Materna:
Bestes Umsatzergebnis erzielt


[6.4.2021] Das Beratungsunternehmen Materna hat im Corona-Jahr 2020 das beste Unternehmensergebnis seit Bestehen erzielt und vermehrt für den öffentlichen Sektor gearbeitet.

Das IT-Beratungsunternehmen Materna Information & Communications SE hat trotz Corona-Pandemie das Geschäftsjahr 2020 mit einem Umsatzrekord abgeschlossen. Wie das Unternehmen jetzt mitteilt, beträgt der vorläufige Gruppenumsatz für 2020 355,1 Millionen Euro. Das entspreche einer Umsatzsteigerung von 9,6 Prozent gegenüber dem Vorjahr (323,8 Millionen Euro in 2019) und sei der höchste Umsatz in der 40-jährigen Geschichte des Familienunternehmens. Das rein organische Wachstum betrage 13,5 Prozent, da Materna sich im vergangenen Jahr portfoliobereinigend von Beteiligungen und Tochtergesellschaften getrennt hat.
Wie für die gesamte Wirtschaft stand auch für Materna das Jahr 2020 ganz im Zeichen der Corona-Pandemie. „Wir haben zahlreichen Unternehmen und Behörden dabei geholfen, ihre Digitalisierungsvorhaben erfolgreich voranzutreiben“, berichtet Martin Wibbe, CEO und Vorstandsvorsitzender der Materna-Gruppe.
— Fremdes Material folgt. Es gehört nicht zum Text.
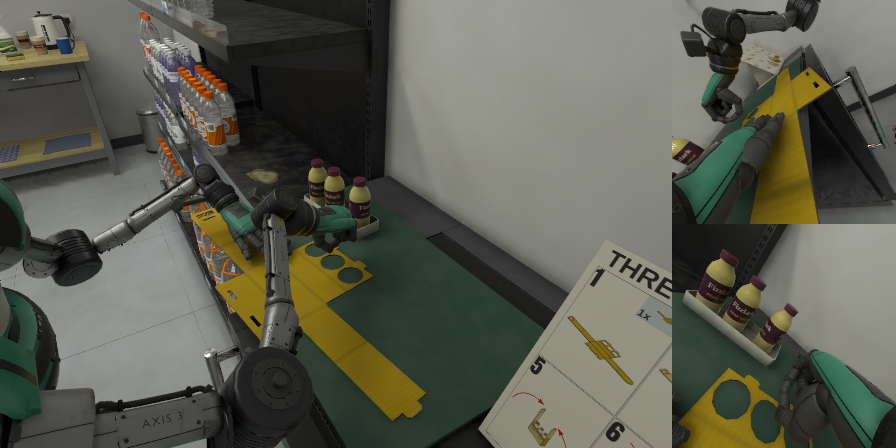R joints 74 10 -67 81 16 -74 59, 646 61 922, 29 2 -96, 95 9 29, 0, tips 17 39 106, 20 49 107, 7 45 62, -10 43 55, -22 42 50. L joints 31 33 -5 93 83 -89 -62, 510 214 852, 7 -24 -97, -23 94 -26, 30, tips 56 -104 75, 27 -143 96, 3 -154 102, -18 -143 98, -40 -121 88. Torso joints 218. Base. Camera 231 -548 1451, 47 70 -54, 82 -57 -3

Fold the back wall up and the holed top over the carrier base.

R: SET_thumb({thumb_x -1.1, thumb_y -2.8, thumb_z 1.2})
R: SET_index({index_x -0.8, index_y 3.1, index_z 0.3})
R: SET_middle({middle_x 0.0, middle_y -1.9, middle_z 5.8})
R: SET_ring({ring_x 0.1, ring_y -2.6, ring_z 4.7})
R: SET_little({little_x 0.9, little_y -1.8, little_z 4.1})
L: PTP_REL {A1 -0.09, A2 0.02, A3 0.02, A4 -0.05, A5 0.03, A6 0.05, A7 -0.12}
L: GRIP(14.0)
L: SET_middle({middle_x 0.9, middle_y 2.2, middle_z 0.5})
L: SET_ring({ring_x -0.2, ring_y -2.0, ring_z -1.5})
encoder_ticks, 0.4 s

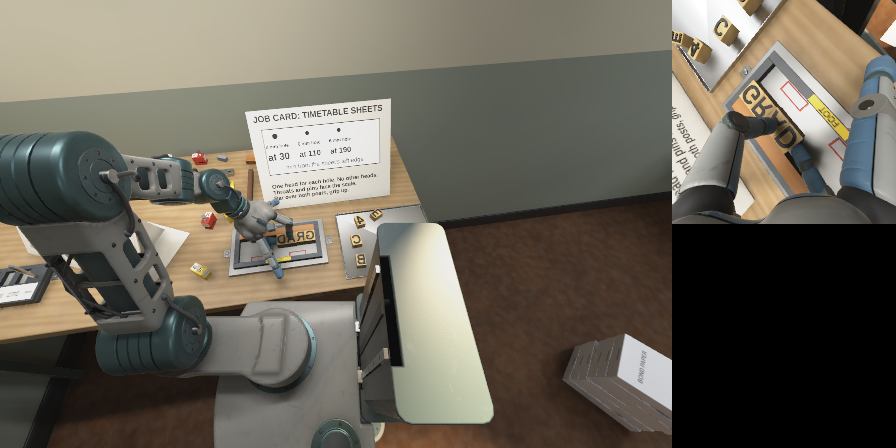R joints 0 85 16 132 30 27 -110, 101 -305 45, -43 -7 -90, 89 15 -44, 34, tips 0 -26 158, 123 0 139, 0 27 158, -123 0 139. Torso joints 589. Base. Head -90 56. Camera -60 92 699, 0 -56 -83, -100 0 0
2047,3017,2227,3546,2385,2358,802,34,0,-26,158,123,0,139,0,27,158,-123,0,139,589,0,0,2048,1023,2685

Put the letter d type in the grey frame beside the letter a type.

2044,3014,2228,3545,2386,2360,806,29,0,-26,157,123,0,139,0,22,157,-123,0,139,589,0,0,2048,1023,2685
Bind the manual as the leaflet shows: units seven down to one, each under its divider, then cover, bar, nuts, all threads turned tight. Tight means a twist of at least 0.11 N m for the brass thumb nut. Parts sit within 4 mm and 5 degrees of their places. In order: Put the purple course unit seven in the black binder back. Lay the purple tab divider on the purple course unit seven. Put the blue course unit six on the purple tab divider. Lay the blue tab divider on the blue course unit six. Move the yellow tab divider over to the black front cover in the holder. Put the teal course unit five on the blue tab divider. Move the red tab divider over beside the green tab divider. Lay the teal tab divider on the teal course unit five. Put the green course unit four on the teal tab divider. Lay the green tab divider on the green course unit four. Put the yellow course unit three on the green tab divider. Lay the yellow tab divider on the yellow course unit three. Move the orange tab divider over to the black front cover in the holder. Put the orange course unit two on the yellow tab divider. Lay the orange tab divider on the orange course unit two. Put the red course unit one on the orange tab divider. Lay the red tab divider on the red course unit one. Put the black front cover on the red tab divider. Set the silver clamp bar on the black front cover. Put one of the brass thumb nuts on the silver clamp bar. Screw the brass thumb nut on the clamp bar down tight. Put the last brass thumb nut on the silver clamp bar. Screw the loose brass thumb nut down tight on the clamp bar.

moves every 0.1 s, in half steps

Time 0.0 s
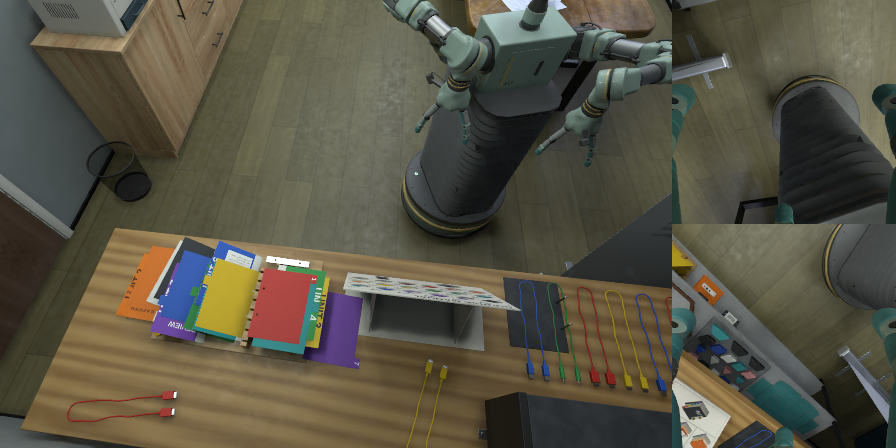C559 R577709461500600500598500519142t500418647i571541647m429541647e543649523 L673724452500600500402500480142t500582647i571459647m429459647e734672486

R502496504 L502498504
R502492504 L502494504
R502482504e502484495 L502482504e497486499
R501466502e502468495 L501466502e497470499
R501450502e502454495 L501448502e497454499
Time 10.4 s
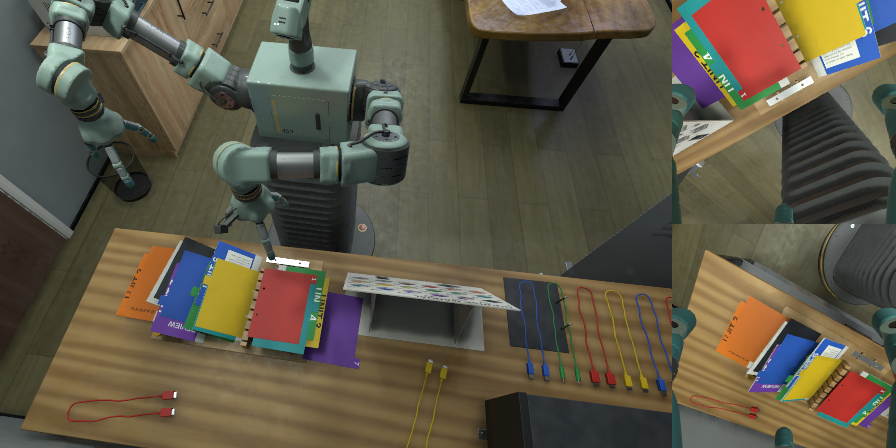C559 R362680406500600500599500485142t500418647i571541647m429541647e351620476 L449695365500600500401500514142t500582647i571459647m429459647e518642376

Materna ist auf Beratungs- und Implementierungsleistungen für die digitale Transformation spezialisiert. Besonders gewachsen seien die Bereiche Cloud, Applikationsmodernisierung, Cyber Security, Service-Management und End-to-End-Prozessberatung für SAP. Zudem habe Materna über 250 neue Beschäftigte eingestellt. Für dieses Jahr sind laut Unternehmen mehr als 400 neue Stellen geplant. Corona-bedingt arbeiten inzwischen mehr als 90 Prozent der Mitarbeiter im Homeoffice. Einer Mitarbeiterbefragung zufolge möchten sie dies auch nach Corona fortsetzen.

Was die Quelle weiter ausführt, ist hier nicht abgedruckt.